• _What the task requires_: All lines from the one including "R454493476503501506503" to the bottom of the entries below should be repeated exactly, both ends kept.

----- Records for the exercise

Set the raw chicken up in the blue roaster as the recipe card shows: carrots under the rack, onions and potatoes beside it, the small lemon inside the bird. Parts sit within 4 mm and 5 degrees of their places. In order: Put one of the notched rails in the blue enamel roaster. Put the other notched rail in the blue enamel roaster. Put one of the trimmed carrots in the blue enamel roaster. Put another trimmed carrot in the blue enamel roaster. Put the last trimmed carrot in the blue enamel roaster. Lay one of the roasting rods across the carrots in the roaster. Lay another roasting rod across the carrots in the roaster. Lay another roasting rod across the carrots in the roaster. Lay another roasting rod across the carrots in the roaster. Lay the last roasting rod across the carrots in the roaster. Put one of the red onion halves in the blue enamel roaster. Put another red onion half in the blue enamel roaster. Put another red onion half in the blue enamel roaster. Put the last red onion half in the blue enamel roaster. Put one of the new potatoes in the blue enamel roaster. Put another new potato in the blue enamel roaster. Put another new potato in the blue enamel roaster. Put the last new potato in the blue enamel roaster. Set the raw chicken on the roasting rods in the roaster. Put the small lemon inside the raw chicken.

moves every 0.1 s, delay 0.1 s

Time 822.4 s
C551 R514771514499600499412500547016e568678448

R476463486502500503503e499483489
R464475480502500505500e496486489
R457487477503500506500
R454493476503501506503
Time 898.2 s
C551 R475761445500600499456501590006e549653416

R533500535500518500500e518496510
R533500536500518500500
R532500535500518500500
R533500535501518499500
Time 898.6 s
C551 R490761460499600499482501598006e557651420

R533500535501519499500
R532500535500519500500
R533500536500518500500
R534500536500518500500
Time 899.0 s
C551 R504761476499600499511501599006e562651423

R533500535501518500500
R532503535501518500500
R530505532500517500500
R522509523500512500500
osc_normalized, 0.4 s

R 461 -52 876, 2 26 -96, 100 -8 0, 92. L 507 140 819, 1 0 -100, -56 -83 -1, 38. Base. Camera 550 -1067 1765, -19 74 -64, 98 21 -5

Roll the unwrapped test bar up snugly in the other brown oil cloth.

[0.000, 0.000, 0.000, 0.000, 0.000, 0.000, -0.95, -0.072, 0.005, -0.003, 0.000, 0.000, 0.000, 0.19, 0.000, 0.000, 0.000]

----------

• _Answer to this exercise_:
R454493476503501506503
Time 898.2 s
C551 R475761445500600499456501590006e549653416

R533500535500518500500e518496510
R533500536500518500500
R532500535500518500500
R533500535501518499500
Time 898.6 s
C551 R490761460499600499482501598006e557651420

R533500535501519499500
R532500535500519500500
R533500536500518500500
R534500536500518500500
Time 899.0 s
C551 R504761476499600499511501599006e562651423

R533500535501518500500
R532503535501518500500
R530505532500517500500
R522509523500512500500
osc_normalized, 0.4 s

R 461 -52 876, 2 26 -96, 100 -8 0, 92. L 507 140 819, 1 0 -100, -56 -83 -1, 38. Base. Camera 550 -1067 1765, -19 74 -64, 98 21 -5

Roll the unwrapped test bar up snugly in the other brown oil cloth.

[0.000, 0.000, 0.000, 0.000, 0.000, 0.000, -0.95, -0.072, 0.005, -0.003, 0.000, 0.000, 0.000, 0.19, 0.000, 0.000, 0.000]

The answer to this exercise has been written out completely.